La stratégie militaire Kartienne résulte de notre état-major, nous -exécutif de la République Fédérale- constatons simplement que la Loduarie Communiste essuie une frappe balistique qui s'élève à plus de 120 missiles, ainsi qu'un assaut aérien qui comptabilise plus de 300 aéronefs. Ce conflit n'est vieux que de quelques heures, la République Fédérale Kartienne n'a pas même engagé une majorité de ses forces. Nous ferons en sorte que la Loduarie Communiste capitule, et nous irons jusqu'à Lyonnars s'il le faut. Qu'aucun pays n'ait réussi à faire telle prouesse, nous l'entendons. La République Fédérale Kartienne usera de tous les moyens qui sont en son pouvoir pour obtenir la libération de son alliée, car elle ne peut se résoudre à céder face à une dictature et ses desseins d'extension de son espace vital. Si nous cédons aujourd'hui, nous serions ceux qui ont lâchement préféré une paix illusoire à la liberté d'un peuple que nous chérissons: L'Histoire a montré qu'une puissance révisionniste et guerroyeuse ne s'apaise pas lorsqu'on lui cède, elle prend au contraire de l'ampleur. Nous refusons d'être ce pays qui a assisté à l'ascension de la violence en espérant illusoirement qu'elle se calme d'elle-même.
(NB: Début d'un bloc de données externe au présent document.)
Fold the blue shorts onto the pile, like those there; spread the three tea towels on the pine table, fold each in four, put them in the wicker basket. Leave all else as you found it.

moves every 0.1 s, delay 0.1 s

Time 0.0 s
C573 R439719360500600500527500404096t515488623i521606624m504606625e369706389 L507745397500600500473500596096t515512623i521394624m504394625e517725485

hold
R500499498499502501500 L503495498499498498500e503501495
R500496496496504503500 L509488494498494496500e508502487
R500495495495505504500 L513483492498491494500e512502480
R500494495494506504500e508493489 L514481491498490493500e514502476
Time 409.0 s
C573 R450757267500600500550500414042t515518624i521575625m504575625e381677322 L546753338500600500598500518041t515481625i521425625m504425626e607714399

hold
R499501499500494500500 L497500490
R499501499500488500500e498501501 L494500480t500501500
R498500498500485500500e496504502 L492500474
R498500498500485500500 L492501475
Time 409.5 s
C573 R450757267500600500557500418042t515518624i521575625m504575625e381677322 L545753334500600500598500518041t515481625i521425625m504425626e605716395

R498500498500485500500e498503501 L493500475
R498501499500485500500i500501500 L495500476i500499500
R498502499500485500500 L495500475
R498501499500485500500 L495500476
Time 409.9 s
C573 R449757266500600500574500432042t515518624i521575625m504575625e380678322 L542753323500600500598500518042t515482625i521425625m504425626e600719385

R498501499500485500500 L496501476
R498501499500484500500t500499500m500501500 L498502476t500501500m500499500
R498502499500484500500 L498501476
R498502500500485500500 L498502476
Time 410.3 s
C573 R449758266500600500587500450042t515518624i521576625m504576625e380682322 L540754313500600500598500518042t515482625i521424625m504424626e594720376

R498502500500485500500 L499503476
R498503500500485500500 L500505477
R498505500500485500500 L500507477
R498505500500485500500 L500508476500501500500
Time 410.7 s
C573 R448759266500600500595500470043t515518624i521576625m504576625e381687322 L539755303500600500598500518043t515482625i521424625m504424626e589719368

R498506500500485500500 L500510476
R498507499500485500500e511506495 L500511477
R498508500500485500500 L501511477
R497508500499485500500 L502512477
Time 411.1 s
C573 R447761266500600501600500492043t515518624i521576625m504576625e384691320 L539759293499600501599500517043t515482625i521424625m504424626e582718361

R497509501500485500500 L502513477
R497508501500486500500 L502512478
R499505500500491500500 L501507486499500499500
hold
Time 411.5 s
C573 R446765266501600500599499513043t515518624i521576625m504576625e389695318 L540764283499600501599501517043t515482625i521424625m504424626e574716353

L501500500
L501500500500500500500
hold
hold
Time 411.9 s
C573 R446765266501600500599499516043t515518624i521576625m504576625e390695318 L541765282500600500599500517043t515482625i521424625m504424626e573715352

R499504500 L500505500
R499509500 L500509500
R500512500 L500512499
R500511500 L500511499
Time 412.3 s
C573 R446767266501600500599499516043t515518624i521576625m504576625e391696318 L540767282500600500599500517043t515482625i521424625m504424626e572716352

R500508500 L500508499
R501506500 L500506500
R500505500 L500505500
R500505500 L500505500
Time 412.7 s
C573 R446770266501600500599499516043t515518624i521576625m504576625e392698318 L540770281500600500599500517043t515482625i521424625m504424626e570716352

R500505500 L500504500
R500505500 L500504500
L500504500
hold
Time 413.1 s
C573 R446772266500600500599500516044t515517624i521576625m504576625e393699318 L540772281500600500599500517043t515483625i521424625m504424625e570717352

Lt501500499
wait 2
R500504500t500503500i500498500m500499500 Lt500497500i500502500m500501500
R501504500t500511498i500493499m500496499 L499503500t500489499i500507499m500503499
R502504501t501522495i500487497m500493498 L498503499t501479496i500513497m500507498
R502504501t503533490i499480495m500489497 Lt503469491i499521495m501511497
Nous ne combattons pas parce que nous croyons la victoire certaine, mais parce que certaines défaites morales ne peuvent être tolérées.

Lorsque la Loduarie Communiste sera enfin mise en déroute, alors nous protégerons l'Antares par notre présence militaire. Vous qualifiez cette défense de provisoire, elle le sera effectivement jusqu'à ce que nos alliés Antariens puissent assurer d'eux-mêmes leur protection contre la Loduarie. Il va de soi que nos soldats en Antares, et leurs équipements, ne serviront qu'à la République Fédérale Kartienne. En réalité, Excellences Velsniennes, en dehors de ventes d'armements, nous ne 'donnons' notre armée à aucune autre nation qu'à la nôtre. Ayez la certitude quant à cette affirmation, cela fait partie intégrante de notre doctrine et de nos idéaux. Si nous refusons toute présence militaire établie tierce sur notre sol, nous considérerons ces bases militaires en Antares comme notre sol: Aucune armée étrangère n'y aura accès, hormis dans ce cas précis l'Antares, évidement.
»

Angèle reprit le temps de souffler après ses explications, qu'elle n'avait pas encore terminées. Cet exercice lui était éprouvant par moment, chose qu'elle parvenait à dissimuler par ses années d'expérience. Elle porta un verre à ses lèvres, emplie cependant d'eau et non de vin: Sorte de rupture avec la coutume Velsnienne. En réalité, Angèle appréciait peu l'alcool et n'y trouvait que fort peu d'intérêt. Elle posa le verre, avant de reprendre.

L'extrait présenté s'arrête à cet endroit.